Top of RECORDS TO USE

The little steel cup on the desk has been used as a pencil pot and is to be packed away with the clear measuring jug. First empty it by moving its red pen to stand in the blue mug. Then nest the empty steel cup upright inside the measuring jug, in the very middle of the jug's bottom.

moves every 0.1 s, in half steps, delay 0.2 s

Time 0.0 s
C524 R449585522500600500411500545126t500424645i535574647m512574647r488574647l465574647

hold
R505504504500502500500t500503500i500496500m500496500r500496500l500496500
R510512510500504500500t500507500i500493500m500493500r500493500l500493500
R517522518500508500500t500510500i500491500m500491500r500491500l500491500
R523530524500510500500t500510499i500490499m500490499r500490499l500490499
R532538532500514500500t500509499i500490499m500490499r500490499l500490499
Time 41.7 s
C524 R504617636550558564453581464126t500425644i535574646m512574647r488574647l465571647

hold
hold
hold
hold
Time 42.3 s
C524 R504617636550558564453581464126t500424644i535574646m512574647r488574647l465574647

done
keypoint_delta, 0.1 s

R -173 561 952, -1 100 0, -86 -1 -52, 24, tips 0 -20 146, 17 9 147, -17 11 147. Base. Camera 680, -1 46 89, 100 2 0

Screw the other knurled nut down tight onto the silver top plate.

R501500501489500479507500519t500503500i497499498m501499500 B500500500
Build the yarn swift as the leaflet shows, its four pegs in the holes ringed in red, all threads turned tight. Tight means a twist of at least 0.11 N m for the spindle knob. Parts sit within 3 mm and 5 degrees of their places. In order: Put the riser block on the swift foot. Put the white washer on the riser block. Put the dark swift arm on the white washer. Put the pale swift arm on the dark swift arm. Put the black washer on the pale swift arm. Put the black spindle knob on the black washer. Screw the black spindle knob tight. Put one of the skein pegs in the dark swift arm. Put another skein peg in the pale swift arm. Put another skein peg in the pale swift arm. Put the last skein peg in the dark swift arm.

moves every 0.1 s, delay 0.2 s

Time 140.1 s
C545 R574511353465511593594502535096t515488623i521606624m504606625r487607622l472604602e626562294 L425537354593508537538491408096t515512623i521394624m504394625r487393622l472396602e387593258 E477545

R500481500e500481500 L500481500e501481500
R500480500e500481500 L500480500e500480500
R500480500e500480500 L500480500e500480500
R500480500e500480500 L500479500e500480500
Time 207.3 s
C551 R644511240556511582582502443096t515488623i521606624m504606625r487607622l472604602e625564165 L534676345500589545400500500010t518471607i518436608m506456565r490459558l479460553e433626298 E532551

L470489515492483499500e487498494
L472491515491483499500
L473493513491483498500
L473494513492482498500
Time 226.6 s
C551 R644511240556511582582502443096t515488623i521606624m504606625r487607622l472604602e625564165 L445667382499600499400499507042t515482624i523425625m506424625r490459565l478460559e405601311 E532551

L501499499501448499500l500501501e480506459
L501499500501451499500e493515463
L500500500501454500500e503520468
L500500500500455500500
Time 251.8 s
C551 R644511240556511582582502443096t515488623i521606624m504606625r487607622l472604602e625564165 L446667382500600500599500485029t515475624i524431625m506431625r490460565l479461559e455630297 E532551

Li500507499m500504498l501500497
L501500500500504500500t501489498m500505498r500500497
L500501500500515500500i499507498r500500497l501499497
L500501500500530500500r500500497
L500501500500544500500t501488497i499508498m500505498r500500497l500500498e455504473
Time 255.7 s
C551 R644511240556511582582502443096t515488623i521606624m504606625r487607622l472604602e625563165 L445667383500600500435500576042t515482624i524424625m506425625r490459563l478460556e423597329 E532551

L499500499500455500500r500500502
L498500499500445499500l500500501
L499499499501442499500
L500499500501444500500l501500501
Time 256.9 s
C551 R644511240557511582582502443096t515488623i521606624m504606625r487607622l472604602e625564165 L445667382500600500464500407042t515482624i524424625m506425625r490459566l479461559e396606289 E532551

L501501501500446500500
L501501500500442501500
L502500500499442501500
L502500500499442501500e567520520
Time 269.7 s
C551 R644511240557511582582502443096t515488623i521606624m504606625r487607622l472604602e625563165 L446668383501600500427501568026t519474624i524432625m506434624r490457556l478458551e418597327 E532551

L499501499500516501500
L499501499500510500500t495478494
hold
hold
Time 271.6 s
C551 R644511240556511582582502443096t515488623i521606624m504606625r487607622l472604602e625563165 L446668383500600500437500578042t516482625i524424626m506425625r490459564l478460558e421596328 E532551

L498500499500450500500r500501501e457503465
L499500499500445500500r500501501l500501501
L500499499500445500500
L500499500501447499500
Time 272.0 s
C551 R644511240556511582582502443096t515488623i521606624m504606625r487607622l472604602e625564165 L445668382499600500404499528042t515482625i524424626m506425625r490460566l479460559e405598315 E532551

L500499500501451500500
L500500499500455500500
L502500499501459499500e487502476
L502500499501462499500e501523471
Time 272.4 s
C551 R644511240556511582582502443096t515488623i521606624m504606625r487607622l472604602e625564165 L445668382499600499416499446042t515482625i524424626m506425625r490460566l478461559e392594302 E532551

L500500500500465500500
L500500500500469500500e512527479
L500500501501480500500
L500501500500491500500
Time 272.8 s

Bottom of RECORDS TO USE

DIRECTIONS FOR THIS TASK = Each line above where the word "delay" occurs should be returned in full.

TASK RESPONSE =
moves every 0.1 s, in half steps, delay 0.2 s
moves every 0.1 s, delay 0.2 s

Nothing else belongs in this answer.